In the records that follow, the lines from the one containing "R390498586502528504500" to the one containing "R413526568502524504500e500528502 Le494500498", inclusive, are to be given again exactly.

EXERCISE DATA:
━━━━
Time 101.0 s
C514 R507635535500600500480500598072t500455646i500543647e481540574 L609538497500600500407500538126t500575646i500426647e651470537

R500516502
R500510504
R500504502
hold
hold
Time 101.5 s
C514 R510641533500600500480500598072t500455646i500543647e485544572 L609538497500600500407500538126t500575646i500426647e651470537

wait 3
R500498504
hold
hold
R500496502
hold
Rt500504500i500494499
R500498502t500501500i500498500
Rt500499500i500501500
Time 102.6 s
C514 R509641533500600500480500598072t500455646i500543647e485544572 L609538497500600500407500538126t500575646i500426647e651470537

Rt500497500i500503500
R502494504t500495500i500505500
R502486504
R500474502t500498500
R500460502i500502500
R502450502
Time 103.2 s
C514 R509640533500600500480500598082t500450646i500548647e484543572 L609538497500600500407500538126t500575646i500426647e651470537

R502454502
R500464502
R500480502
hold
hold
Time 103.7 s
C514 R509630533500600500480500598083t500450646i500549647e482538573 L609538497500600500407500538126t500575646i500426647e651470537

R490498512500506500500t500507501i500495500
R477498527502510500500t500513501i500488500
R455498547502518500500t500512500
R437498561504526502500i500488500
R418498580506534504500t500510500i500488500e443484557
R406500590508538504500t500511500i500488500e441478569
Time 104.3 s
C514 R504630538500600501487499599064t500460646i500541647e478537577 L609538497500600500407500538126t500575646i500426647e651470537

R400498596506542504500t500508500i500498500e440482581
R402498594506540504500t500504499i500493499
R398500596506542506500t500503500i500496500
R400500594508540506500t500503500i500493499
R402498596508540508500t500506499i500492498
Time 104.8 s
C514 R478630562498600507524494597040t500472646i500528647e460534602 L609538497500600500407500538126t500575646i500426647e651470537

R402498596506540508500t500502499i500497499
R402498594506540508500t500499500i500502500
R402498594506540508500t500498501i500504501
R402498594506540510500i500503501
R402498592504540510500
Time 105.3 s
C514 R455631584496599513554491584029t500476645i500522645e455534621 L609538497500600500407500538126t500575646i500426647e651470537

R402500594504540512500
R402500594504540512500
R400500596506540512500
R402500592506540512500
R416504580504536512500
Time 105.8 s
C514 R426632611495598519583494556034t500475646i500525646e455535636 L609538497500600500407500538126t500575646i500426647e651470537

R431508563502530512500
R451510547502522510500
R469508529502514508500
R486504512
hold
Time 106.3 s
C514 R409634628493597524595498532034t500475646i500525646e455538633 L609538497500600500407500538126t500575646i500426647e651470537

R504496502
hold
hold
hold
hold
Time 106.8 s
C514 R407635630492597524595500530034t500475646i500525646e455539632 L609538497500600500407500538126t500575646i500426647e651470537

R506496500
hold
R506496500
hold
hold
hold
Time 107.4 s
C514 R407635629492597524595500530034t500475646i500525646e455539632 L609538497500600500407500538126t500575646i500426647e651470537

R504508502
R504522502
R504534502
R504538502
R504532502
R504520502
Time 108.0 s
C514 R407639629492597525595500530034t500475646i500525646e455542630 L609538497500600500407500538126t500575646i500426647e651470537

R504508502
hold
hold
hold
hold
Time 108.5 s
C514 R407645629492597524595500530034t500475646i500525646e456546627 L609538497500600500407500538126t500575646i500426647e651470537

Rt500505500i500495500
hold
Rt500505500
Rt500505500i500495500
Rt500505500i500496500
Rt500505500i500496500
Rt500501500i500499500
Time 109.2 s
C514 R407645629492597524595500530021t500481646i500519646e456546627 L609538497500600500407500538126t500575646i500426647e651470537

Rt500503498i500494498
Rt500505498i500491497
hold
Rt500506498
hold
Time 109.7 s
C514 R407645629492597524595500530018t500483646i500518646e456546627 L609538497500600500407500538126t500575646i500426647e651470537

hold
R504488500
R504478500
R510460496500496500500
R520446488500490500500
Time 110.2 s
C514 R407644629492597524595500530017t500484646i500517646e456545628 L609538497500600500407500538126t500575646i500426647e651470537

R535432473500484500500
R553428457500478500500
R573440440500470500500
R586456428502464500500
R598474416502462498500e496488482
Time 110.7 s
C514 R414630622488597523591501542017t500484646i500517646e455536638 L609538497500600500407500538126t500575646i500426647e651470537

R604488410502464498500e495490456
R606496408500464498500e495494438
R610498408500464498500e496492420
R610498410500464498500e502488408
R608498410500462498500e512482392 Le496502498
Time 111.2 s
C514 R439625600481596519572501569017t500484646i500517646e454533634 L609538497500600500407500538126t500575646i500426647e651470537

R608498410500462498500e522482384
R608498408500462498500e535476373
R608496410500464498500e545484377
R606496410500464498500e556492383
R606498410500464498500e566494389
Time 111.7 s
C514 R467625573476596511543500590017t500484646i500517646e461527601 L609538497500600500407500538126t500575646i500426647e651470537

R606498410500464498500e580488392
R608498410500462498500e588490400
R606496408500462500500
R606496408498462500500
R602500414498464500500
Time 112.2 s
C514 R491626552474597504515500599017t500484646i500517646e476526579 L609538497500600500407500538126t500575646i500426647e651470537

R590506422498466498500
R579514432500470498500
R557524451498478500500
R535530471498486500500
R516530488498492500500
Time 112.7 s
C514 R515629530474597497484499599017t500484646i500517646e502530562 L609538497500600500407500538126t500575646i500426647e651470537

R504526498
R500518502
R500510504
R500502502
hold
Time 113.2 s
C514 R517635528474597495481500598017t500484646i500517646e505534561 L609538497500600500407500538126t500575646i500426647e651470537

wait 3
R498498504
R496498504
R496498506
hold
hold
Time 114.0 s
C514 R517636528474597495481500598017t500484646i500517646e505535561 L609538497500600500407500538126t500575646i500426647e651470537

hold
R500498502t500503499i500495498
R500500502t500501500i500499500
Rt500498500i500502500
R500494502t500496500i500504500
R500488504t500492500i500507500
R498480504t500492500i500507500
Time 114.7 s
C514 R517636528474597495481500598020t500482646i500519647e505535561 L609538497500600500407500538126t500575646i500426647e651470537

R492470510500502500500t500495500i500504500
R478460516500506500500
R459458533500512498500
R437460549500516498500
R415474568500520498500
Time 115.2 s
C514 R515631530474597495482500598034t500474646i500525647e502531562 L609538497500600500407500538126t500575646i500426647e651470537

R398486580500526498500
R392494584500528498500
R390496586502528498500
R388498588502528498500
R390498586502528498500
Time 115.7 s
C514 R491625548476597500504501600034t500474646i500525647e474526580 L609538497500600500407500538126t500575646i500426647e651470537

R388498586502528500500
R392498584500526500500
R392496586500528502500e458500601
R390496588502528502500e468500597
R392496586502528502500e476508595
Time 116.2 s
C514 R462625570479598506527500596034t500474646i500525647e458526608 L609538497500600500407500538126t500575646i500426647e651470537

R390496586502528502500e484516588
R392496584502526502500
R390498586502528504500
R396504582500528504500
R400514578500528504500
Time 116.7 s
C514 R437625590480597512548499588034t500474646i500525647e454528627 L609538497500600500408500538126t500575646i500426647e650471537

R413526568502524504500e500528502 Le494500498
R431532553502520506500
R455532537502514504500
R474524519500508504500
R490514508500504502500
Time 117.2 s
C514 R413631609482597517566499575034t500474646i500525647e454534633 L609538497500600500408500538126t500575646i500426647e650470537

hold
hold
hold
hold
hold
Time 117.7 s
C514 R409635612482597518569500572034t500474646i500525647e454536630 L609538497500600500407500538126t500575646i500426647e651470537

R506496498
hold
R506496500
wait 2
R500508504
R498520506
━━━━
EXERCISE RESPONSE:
R390498586502528504500
R396504582500528504500
R400514578500528504500
Time 116.7 s
C514 R437625590480597512548499588034t500474646i500525647e454528627 L609538497500600500408500538126t500575646i500426647e650471537

R413526568502524504500e500528502 Le494500498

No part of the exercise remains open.